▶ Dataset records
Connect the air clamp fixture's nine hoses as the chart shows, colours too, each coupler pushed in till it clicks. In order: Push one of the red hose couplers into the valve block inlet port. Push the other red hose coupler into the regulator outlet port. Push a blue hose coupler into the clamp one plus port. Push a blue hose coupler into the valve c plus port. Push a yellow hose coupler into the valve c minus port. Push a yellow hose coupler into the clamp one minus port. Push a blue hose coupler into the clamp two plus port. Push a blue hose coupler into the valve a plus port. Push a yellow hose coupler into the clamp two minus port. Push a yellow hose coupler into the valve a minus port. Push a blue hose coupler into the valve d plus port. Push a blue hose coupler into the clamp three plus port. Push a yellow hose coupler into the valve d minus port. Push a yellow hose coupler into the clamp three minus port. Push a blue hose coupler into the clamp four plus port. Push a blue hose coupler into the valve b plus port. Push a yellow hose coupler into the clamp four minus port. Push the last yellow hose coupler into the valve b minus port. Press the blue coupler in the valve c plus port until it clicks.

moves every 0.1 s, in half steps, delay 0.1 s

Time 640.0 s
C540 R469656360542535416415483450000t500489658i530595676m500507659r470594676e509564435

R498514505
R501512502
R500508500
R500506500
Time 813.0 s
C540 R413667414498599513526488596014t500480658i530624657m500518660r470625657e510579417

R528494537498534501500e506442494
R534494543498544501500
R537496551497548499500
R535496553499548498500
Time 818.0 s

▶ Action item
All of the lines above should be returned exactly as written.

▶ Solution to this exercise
Connect the air clamp fixture's nine hoses as the chart shows, colours too, each coupler pushed in till it clicks. In order: Push one of the red hose couplers into the valve block inlet port. Push the other red hose coupler into the regulator outlet port. Push a blue hose coupler into the clamp one plus port. Push a blue hose coupler into the valve c plus port. Push a yellow hose coupler into the valve c minus port. Push a yellow hose coupler into the clamp one minus port. Push a blue hose coupler into the clamp two plus port. Push a blue hose coupler into the valve a plus port. Push a yellow hose coupler into the clamp two minus port. Push a yellow hose coupler into the valve a minus port. Push a blue hose coupler into the valve d plus port. Push a blue hose coupler into the clamp three plus port. Push a yellow hose coupler into the valve d minus port. Push a yellow hose coupler into the clamp three minus port. Push a blue hose coupler into the clamp four plus port. Push a blue hose coupler into the valve b plus port. Push a yellow hose coupler into the clamp four minus port. Push the last yellow hose coupler into the valve b minus port. Press the blue coupler in the valve c plus port until it clicks.

moves every 0.1 s, in half steps, delay 0.1 s

Time 640.0 s
C540 R469656360542535416415483450000t500489658i530595676m500507659r470594676e509564435

R498514505
R501512502
R500508500
R500506500
Time 813.0 s
C540 R413667414498599513526488596014t500480658i530624657m500518660r470625657e510579417

R528494537498534501500e506442494
R534494543498544501500
R537496551497548499500
R535496553499548498500
Time 818.0 s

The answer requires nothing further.